Recently, more and more applications raise the demand of processing and analyzing the streaming data in real-time. Stream joining is one of the most basic and important operation to extract valuable information from multiple data streams. Processing joining on data streams is much more challenging than performing traditional join operation on databases. Firstly, stream joining needs to ensure the completeness of the join results, that means each pair of tuples from two streams should be matched exactly once, while the two streams are continuous and unbounded. Secondly, stream joining always needs to be processed in-memory to avoid frequently disk I/O. However, memory is always limited but the data are continuous. Thirdly, stream join applications usually need to report results in near real-time style, thus, performing efficient stream joining requires high throughput and low latency processing systems.

To support continuous stream joining, much effort has been done based on different parallel or distributed designs. Due to the limitation of memory capacity, a parallel stream join system commonly processes the stream join with a limited sliding window. Such designs actually significantly sacrifice the completeness of the results of stream join to achieve feasibility of the designs. Different from parallel systems, distributed join systems can support near full history join operations.

Recently, Lin et al. propose a scalable distributed stream join system called BiStream (http://www.comp.nus.edu.sg/~linqian/bistream). BiStream depends on a novel stream joining model, which separates all the processing units for join operation into two symmetry sets and organizes them into a bipartite graph architecture. A key problem in BiStream is how to rationally partition tuples among different join units. BiStream introduces two partitioning strategies including random partitioning and hash partitioning.

Random partitioning strategy partitions tuples of one stream to a random processing unit for storing, while the tuple of the other stream is broadcast to all the processing units for joining. Such a strategy in fact compares every two tuples in different streams regardless of the content of the tuples. Therefore, it incurs a large amount of unnecessary join operations, resulting in high latency and low throughput, especially for equi-joins. Hash partitioning strategy is a straightforward strategy for equi-joins. This strategy stores the tuples associated with a specific key in one stream to a specified processing unit using hashing. The tuples with the same key in the other stream will be hashed to the same unit for joining. However, such a strategy suffers from the load imbalance problem due to the skewed distribution of the keys, which is common in real world data. Thus, the processing units assigned the top heavy load become stragglers in the system and make the system inefficient.

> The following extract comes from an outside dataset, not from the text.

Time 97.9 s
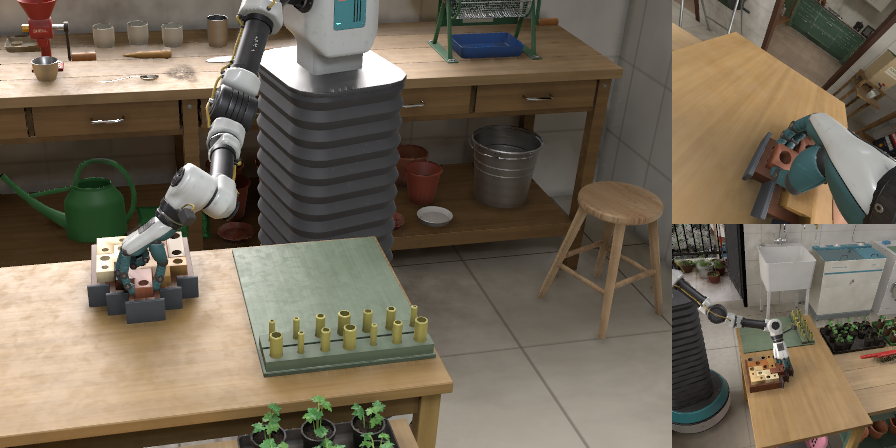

To deal with the above problems, we build Simois, a {S}calable d{I}stribute strea{M} j{OI}n {S}ystem. Simois can efficiently identify the exact keys which incur heavy workload in real-time stream joining. With the identification, the system accordingly evenly partitions the keys causing heavy-load using shuffling strategy, and partitions the rest stream data using hash-based schemes to avoid redundant join computations.

Structure of Simois

Simois follows the join-biclique stream joining framework in BiStream. To implement the join-biclique model, we divide all the processing units into two sets: $R$-joining instances and $S$-joining instances. A $S$-joining instance stores the incoming tuples of stream $S$ based on the hash partitioning. The instance performs join operation whenever it receives a tuple of stream $R$, which has the associated key. Specifically, it matches the received $R$ tuple with all the $S$ tuples stored in this instance. $R$-joining instances are on the opposite. For simplicity, in the following, we only discuss about the $S$-joining instances and the symmetric $R$-instances work in the same way.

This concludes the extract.